Current endoscopic activity scores for ulcerative colitis (UC) do not take into account the extent of mucosal inflammation. The DUBLIN score (Degree of Ulcerative Colitis Burden of Luminal Inflammation) is a simple bedside clinical score that estimates inflammatory burden using both disease severity and extent, which correlates with objective inflammatory markers and is associated with clinical outcomes. The validated Nancy score is used to evaluate histological activity; nonetheless, it does not take in consideration disease extension. We aimed to evaluate the relation of both Mayo and Dublin scores with disease activity and as predictive factors of clinical relapse. Also, we developed a modified Nancy score in order to assess histologic activity considering disease extension.

Methods

A retrospective cohort study, which consecutively included all UC patients submitted to colonoscopy with biopsies between 2016 and 2019 in our unit. Mayo and DUBLIN scores were calculated. Modified Nancy score was calculated as a product of Nancy Score and disease extent (E1-E3). Correlation of both endoscopic and histologic scores with biomarkers, relapse (in a 6months) and relapse-free time as performed.

Results

107 patients were selected, 52.3% (n = 56) male, mean age = 48.4 ± 13.9 years. Mean Dublin score was 2.65 ± 2.75. Mayo and DUBLIN scores presented good correlation (r = 0.880, p < 0.001). Also Dublin score correlated with modified Nancy score (p < 0.001). Both Dublin score (p = 0.009) and modified Nancy score (p = 0.026) correlated with C-reactive protein levels. Nancy score correlated with faecal calprotectin (p = 0,025).

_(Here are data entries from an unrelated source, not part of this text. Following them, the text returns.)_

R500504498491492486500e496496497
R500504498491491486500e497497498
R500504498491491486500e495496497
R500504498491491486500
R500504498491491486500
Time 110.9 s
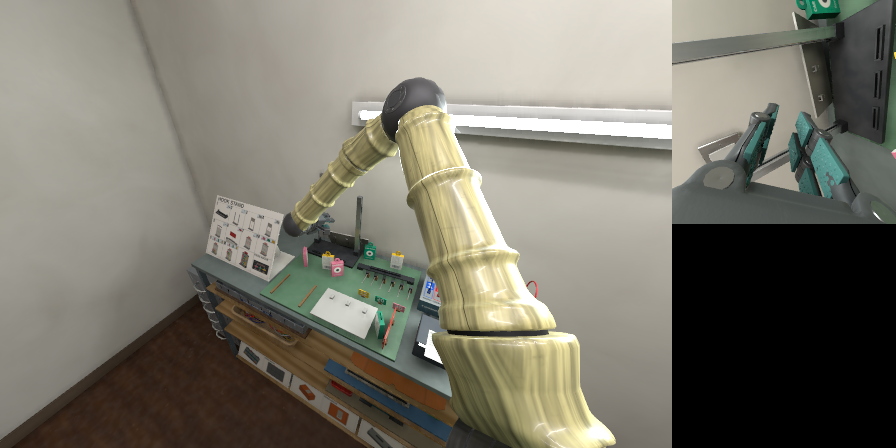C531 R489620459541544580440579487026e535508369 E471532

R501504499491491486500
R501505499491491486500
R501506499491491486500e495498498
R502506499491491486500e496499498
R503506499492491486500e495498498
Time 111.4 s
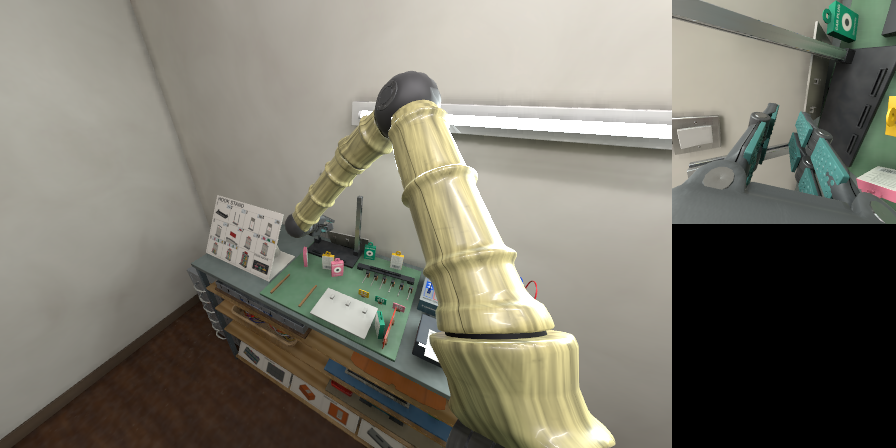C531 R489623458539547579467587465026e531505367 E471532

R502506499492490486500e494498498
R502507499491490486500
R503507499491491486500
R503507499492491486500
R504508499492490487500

Relapse occurred in 26.2% (n = 28) of patients with a mean time for the event of 13 ± 7 weeks. Mayo Score (p < 0.001), Dublin score (p < 0.001), Nancy score (p < 0.001) and modified Nancy score (p < 0.001) presented a significant association with relapse. Areas under the ROC curve were 0.786 for Dublin score, 0.751 for Mayo score, 0.84 for Nancy score and 0.79 for modified Nancy score.

Conclusion

DUBLIN and modified Nancy scores correlate with each other and with biomarkers and are independent predictors of relapse. Dublin score was superior to Mayo score in the prediction of relapse.